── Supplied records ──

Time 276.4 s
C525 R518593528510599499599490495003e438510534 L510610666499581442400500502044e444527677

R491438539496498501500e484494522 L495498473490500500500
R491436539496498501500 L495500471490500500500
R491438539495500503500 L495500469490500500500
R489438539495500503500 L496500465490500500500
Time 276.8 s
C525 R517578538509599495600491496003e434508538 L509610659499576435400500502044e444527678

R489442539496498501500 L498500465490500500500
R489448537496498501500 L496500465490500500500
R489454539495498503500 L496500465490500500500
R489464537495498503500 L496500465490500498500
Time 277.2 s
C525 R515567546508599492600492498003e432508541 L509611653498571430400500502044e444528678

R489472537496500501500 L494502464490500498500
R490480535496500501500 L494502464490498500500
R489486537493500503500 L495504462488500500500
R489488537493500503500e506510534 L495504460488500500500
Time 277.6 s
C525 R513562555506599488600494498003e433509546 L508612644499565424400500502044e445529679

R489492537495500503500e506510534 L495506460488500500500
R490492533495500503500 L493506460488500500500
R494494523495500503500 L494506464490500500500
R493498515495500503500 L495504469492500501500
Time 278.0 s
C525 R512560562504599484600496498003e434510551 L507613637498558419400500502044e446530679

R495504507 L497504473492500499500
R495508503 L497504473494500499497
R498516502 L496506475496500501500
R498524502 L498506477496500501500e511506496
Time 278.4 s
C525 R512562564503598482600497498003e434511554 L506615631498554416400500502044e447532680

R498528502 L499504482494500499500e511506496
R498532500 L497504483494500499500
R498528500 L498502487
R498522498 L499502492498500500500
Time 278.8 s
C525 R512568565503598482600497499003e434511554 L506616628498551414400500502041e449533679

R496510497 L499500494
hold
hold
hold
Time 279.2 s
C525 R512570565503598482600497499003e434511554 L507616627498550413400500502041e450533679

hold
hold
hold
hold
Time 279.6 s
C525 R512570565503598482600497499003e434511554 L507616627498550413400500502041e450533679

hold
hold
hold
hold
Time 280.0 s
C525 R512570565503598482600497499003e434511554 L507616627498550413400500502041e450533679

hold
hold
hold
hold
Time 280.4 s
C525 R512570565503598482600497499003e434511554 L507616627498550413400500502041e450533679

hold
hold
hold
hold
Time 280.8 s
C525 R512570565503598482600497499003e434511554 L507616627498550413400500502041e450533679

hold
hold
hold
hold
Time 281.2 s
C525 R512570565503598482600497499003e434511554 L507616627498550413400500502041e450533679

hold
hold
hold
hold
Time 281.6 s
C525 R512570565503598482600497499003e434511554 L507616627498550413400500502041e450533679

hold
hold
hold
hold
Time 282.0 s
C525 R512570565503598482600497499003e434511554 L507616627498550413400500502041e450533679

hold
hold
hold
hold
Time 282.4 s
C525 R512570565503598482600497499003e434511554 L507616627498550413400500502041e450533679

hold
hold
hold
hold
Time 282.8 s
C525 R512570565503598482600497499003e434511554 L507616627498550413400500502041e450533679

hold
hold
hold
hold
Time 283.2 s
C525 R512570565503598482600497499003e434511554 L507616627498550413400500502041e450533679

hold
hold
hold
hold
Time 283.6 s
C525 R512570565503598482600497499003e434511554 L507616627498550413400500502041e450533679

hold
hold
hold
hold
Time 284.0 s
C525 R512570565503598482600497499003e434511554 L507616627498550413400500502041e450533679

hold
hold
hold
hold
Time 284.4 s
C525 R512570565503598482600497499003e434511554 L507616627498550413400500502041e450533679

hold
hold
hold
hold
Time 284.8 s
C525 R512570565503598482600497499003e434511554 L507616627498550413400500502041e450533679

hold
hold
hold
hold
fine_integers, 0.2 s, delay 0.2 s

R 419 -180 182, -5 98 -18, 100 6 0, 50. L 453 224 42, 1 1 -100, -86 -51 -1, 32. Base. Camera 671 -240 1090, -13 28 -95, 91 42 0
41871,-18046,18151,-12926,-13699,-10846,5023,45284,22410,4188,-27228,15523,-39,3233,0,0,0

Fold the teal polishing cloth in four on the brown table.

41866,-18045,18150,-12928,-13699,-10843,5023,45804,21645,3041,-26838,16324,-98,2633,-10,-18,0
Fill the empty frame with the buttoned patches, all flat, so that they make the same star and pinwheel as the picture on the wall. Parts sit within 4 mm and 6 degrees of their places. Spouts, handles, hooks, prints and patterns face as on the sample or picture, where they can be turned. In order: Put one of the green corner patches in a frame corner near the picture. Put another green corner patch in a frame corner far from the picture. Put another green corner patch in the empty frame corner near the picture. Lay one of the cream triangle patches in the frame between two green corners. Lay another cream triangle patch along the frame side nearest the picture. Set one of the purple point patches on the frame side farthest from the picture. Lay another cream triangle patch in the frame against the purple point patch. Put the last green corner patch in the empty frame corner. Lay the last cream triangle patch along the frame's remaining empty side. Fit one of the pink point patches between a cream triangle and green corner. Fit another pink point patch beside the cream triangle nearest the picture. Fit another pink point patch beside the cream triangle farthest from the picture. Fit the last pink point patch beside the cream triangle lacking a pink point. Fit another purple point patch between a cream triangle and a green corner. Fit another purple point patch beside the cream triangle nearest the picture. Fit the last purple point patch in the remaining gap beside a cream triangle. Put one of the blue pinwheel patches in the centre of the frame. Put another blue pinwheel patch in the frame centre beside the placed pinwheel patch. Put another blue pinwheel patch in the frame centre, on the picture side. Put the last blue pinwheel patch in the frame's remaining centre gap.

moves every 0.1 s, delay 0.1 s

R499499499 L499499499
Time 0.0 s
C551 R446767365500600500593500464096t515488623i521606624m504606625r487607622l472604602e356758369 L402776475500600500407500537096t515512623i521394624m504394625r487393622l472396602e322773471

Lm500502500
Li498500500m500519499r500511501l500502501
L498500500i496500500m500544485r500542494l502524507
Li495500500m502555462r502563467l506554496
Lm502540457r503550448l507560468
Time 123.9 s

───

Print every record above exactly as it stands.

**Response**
Time 276.4 s
C525 R518593528510599499599490495003e438510534 L510610666499581442400500502044e444527677

R491438539496498501500e484494522 L495498473490500500500
R491436539496498501500 L495500471490500500500
R491438539495500503500 L495500469490500500500
R489438539495500503500 L496500465490500500500
Time 276.8 s
C525 R517578538509599495600491496003e434508538 L509610659499576435400500502044e444527678

R489442539496498501500 L498500465490500500500
R489448537496498501500 L496500465490500500500
R489454539495498503500 L496500465490500500500
R489464537495498503500 L496500465490500498500
Time 277.2 s
C525 R515567546508599492600492498003e432508541 L509611653498571430400500502044e444528678

R489472537496500501500 L494502464490500498500
R490480535496500501500 L494502464490498500500
R489486537493500503500 L495504462488500500500
R489488537493500503500e506510534 L495504460488500500500
Time 277.6 s
C525 R513562555506599488600494498003e433509546 L508612644499565424400500502044e445529679

R489492537495500503500e506510534 L495506460488500500500
R490492533495500503500 L493506460488500500500
R494494523495500503500 L494506464490500500500
R493498515495500503500 L495504469492500501500
Time 278.0 s
C525 R512560562504599484600496498003e434510551 L507613637498558419400500502044e446530679

R495504507 L497504473492500499500
R495508503 L497504473494500499497
R498516502 L496506475496500501500
R498524502 L498506477496500501500e511506496
Time 278.4 s
C525 R512562564503598482600497498003e434511554 L506615631498554416400500502044e447532680

R498528502 L499504482494500499500e511506496
R498532500 L497504483494500499500
R498528500 L498502487
R498522498 L499502492498500500500
Time 278.8 s
C525 R512568565503598482600497499003e434511554 L506616628498551414400500502041e449533679

R496510497 L499500494
hold
hold
hold
Time 279.2 s
C525 R512570565503598482600497499003e434511554 L507616627498550413400500502041e450533679

hold
hold
hold
hold
Time 279.6 s
C525 R512570565503598482600497499003e434511554 L507616627498550413400500502041e450533679

hold
hold
hold
hold
Time 280.0 s
C525 R512570565503598482600497499003e434511554 L507616627498550413400500502041e450533679

hold
hold
hold
hold
Time 280.4 s
C525 R512570565503598482600497499003e434511554 L507616627498550413400500502041e450533679

hold
hold
hold
hold
Time 280.8 s
C525 R512570565503598482600497499003e434511554 L507616627498550413400500502041e450533679

hold
hold
hold
hold
Time 281.2 s
C525 R512570565503598482600497499003e434511554 L507616627498550413400500502041e450533679

hold
hold
hold
hold
Time 281.6 s
C525 R512570565503598482600497499003e434511554 L507616627498550413400500502041e450533679

hold
hold
hold
hold
Time 282.0 s
C525 R512570565503598482600497499003e434511554 L507616627498550413400500502041e450533679

hold
hold
hold
hold
Time 282.4 s
C525 R512570565503598482600497499003e434511554 L507616627498550413400500502041e450533679

hold
hold
hold
hold
Time 282.8 s
C525 R512570565503598482600497499003e434511554 L507616627498550413400500502041e450533679

hold
hold
hold
hold
Time 283.2 s
C525 R512570565503598482600497499003e434511554 L507616627498550413400500502041e450533679

hold
hold
hold
hold
Time 283.6 s
C525 R512570565503598482600497499003e434511554 L507616627498550413400500502041e450533679

hold
hold
hold
hold
Time 284.0 s
C525 R512570565503598482600497499003e434511554 L507616627498550413400500502041e450533679

hold
hold
hold
hold
Time 284.4 s
C525 R512570565503598482600497499003e434511554 L507616627498550413400500502041e450533679

hold
hold
hold
hold
Time 284.8 s
C525 R512570565503598482600497499003e434511554 L507616627498550413400500502041e450533679

hold
hold
hold
hold
fine_integers, 0.2 s, delay 0.2 s

R 419 -180 182, -5 98 -18, 100 6 0, 50. L 453 224 42, 1 1 -100, -86 -51 -1, 32. Base. Camera 671 -240 1090, -13 28 -95, 91 42 0
41871,-18046,18151,-12926,-13699,-10846,5023,45284,22410,4188,-27228,15523,-39,3233,0,0,0

Fold the teal polishing cloth in four on the brown table.

41866,-18045,18150,-12928,-13699,-10843,5023,45804,21645,3041,-26838,16324,-98,2633,-10,-18,0
Fill the empty frame with the buttoned patches, all flat, so that they make the same star and pinwheel as the picture on the wall. Parts sit within 4 mm and 6 degrees of their places. Spouts, handles, hooks, prints and patterns face as on the sample or picture, where they can be turned. In order: Put one of the green corner patches in a frame corner near the picture. Put another green corner patch in a frame corner far from the picture. Put another green corner patch in the empty frame corner near the picture. Lay one of the cream triangle patches in the frame between two green corners. Lay another cream triangle patch along the frame side nearest the picture. Set one of the purple point patches on the frame side farthest from the picture. Lay another cream triangle patch in the frame against the purple point patch. Put the last green corner patch in the empty frame corner. Lay the last cream triangle patch along the frame's remaining empty side. Fit one of the pink point patches between a cream triangle and green corner. Fit another pink point patch beside the cream triangle nearest the picture. Fit another pink point patch beside the cream triangle farthest from the picture. Fit the last pink point patch beside the cream triangle lacking a pink point. Fit another purple point patch between a cream triangle and a green corner. Fit another purple point patch beside the cream triangle nearest the picture. Fit the last purple point patch in the remaining gap beside a cream triangle. Put one of the blue pinwheel patches in the centre of the frame. Put another blue pinwheel patch in the frame centre beside the placed pinwheel patch. Put another blue pinwheel patch in the frame centre, on the picture side. Put the last blue pinwheel patch in the frame's remaining centre gap.

moves every 0.1 s, delay 0.1 s

R499499499 L499499499
Time 0.0 s
C551 R446767365500600500593500464096t515488623i521606624m504606625r487607622l472604602e356758369 L402776475500600500407500537096t515512623i521394624m504394625r487393622l472396602e322773471

Lm500502500
Li498500500m500519499r500511501l500502501
L498500500i496500500m500544485r500542494l502524507
Li495500500m502555462r502563467l506554496
Lm502540457r503550448l507560468
Time 123.9 s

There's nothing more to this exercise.